Die Schwarzen Frauen sind für mich auch stark verbunden mit Maria Magdalena, die verborgene Braut Christi. Sie hüten das lebendige Christuslicht auf ihrem Schoss, die ursprüngliche Botschaft des Auferstandenen, dessen reine Botschafterin und Vermittlerin Maria Magdalena war und ist.

Die Begegnung mit den 13 Madonnen in der Auvergne im Juni 2012 und auf der Gruppenreise im August 2013 hat in mir eine tiefe Wandlung ausgelöst.
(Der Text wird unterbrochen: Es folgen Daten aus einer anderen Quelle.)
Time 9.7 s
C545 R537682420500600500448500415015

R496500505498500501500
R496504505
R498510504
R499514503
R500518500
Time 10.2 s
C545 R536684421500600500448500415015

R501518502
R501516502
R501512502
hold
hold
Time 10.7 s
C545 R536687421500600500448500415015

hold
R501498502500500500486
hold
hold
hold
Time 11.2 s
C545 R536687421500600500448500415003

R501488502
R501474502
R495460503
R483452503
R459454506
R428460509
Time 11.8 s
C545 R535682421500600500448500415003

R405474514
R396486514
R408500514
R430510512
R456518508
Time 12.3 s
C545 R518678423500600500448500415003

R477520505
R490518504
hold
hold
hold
Diese Reisen führten mich und mein Geliebter zu unseren Mysterien als Mann und Frau. Es wurde mir als Frau bewusst, dass die Göttlich Weibliche Urkraft immer rein ist und war. Sie blieb all die Jahrtausende im Verborgenen. Wenn ich mein Leben betrachte, war ich viele Jahre beschäftigt, die kollektiven und persönlichen Emotionen der menschlichen Liebe zwischen Mann und Frau zu klären, vorzudringen zu der reinen Quelle der menschlichen Liebe in mir und anderen. Ich trinke nun schon viele Jahre von dieser Quelle und führe Menschen zu ihr. Die Schwarzen Frauen enthüllten sich als Hüterinnen dieser Quelle. So beginnt sich diese Kraft zu offenbaren, Blüte um Blüte in ihrer unversehrten Schönheit. Sie ist bereit, das Männliche zu empfangen, zu lehren, zu lieben, zu segnen und sie ist bereit sich lieben zu lassen. In dieser Vereinigung des Heiligen Weiblichen und Heiligen Männlichen steigen die verborgenen Kristallstädte aus der Erde empor und erstrahlen im Licht der Heiligen Beziehungen.
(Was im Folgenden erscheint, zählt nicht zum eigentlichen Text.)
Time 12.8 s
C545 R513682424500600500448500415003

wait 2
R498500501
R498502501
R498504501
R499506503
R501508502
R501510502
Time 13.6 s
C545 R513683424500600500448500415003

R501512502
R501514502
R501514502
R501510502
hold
Warum kehrt wohl die Schwarze Madonna in unserer Zeit zurück. Sie erscheint bei vielen Menschen in ihren Träumen oder als Vision. Das Ähnliche geschieht mit der Weissen Büffelfrau. In inneren Visionen wurde mir gezeigt, dass die Kraft der Schwarzen Madonna und der Weissen Büffelfrau identisch ist.

Die Schwarze Madonna ruft uns in die Dunkelheit, in die Tiefe ihrer Krypta. Alle MystikerInnen nennen die Dunkelheit das „Innere“ oder die Essenz der Dinge. Dort ruht die Göttlichkeit, dort ruht das wahre Selbst.

Die Schwarze Madonna vermittelt uns das Gefühl der Einheit. Sie bringt uns in einen Zustand zurück, in dem wir alle Wesen wieder als göttlich anerkennen können. Sie führt uns aus der Zersplitterung und Separierung heraus und bringt uns wieder mit dem Ganzen in Beziehung. Die Schwarzen Frauen fordern uns auf, ihre Kraft zu verkörpern. Sie wollen lebendig werden in uns, sich ausstrahlen, sich ausdrücken in unserem alltäglichen Leben, in unseren Beziehungen, in unserem Sein.